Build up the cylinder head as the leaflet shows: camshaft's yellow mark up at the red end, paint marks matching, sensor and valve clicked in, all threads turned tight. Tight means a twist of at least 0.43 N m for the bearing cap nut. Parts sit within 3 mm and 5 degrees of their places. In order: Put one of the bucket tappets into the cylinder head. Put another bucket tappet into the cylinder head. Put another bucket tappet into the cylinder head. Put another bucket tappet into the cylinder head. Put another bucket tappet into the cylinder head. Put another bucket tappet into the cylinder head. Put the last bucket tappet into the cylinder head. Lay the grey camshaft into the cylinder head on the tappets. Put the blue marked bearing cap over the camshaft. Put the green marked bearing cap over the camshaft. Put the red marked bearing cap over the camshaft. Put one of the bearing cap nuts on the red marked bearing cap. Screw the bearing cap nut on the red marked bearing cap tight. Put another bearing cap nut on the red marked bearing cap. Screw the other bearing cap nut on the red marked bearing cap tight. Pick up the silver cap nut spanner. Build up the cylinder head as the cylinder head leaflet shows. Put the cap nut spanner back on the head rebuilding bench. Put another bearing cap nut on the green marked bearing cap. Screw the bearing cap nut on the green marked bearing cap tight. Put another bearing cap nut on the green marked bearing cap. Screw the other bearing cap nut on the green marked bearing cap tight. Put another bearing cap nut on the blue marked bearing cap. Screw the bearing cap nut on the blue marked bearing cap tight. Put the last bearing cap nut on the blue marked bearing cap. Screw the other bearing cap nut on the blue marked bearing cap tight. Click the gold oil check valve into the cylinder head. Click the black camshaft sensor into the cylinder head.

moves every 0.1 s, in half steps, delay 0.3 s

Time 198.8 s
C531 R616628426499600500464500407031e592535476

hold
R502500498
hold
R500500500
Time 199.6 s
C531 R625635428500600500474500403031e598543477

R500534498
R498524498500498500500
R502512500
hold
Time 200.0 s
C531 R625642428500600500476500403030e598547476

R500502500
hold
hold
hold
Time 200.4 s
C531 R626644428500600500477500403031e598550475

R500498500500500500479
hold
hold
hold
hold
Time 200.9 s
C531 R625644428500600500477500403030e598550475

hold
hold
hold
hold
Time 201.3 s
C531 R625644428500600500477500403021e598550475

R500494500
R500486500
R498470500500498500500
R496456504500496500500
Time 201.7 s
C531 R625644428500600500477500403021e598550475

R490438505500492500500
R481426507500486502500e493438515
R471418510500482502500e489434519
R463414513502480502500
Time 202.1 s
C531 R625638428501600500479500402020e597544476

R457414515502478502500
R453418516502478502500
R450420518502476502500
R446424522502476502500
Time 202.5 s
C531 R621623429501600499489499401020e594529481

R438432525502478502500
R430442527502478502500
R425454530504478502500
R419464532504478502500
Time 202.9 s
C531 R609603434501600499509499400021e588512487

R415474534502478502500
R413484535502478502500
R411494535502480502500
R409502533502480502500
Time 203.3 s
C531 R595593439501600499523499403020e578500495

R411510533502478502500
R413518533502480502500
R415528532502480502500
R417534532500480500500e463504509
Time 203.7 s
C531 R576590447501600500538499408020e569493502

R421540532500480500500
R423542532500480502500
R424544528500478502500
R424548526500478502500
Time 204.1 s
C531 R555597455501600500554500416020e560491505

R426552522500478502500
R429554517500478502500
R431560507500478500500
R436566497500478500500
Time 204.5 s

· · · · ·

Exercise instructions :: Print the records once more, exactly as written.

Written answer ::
Build up the cylinder head as the leaflet shows: camshaft's yellow mark up at the red end, paint marks matching, sensor and valve clicked in, all threads turned tight. Tight means a twist of at least 0.43 N m for the bearing cap nut. Parts sit within 3 mm and 5 degrees of their places. In order: Put one of the bucket tappets into the cylinder head. Put another bucket tappet into the cylinder head. Put another bucket tappet into the cylinder head. Put another bucket tappet into the cylinder head. Put another bucket tappet into the cylinder head. Put another bucket tappet into the cylinder head. Put the last bucket tappet into the cylinder head. Lay the grey camshaft into the cylinder head on the tappets. Put the blue marked bearing cap over the camshaft. Put the green marked bearing cap over the camshaft. Put the red marked bearing cap over the camshaft. Put one of the bearing cap nuts on the red marked bearing cap. Screw the bearing cap nut on the red marked bearing cap tight. Put another bearing cap nut on the red marked bearing cap. Screw the other bearing cap nut on the red marked bearing cap tight. Pick up the silver cap nut spanner. Build up the cylinder head as the cylinder head leaflet shows. Put the cap nut spanner back on the head rebuilding bench. Put another bearing cap nut on the green marked bearing cap. Screw the bearing cap nut on the green marked bearing cap tight. Put another bearing cap nut on the green marked bearing cap. Screw the other bearing cap nut on the green marked bearing cap tight. Put another bearing cap nut on the blue marked bearing cap. Screw the bearing cap nut on the blue marked bearing cap tight. Put the last bearing cap nut on the blue marked bearing cap. Screw the other bearing cap nut on the blue marked bearing cap tight. Click the gold oil check valve into the cylinder head. Click the black camshaft sensor into the cylinder head.

moves every 0.1 s, in half steps, delay 0.3 s

Time 198.8 s
C531 R616628426499600500464500407031e592535476

hold
R502500498
hold
R500500500
Time 199.6 s
C531 R625635428500600500474500403031e598543477

R500534498
R498524498500498500500
R502512500
hold
Time 200.0 s
C531 R625642428500600500476500403030e598547476

R500502500
hold
hold
hold
Time 200.4 s
C531 R626644428500600500477500403031e598550475

R500498500500500500479
hold
hold
hold
hold
Time 200.9 s
C531 R625644428500600500477500403030e598550475

hold
hold
hold
hold
Time 201.3 s
C531 R625644428500600500477500403021e598550475

R500494500
R500486500
R498470500500498500500
R496456504500496500500
Time 201.7 s
C531 R625644428500600500477500403021e598550475

R490438505500492500500
R481426507500486502500e493438515
R471418510500482502500e489434519
R463414513502480502500
Time 202.1 s
C531 R625638428501600500479500402020e597544476

R457414515502478502500
R453418516502478502500
R450420518502476502500
R446424522502476502500
Time 202.5 s
C531 R621623429501600499489499401020e594529481

R438432525502478502500
R430442527502478502500
R425454530504478502500
R419464532504478502500
Time 202.9 s
C531 R609603434501600499509499400021e588512487

R415474534502478502500
R413484535502478502500
R411494535502480502500
R409502533502480502500
Time 203.3 s
C531 R595593439501600499523499403020e578500495

R411510533502478502500
R413518533502480502500
R415528532502480502500
R417534532500480500500e463504509
Time 203.7 s
C531 R576590447501600500538499408020e569493502

R421540532500480500500
R423542532500480502500
R424544528500478502500
R424548526500478502500
Time 204.1 s
C531 R555597455501600500554500416020e560491505

R426552522500478502500
R429554517500478502500
R431560507500478500500
R436566497500478500500
Time 204.5 s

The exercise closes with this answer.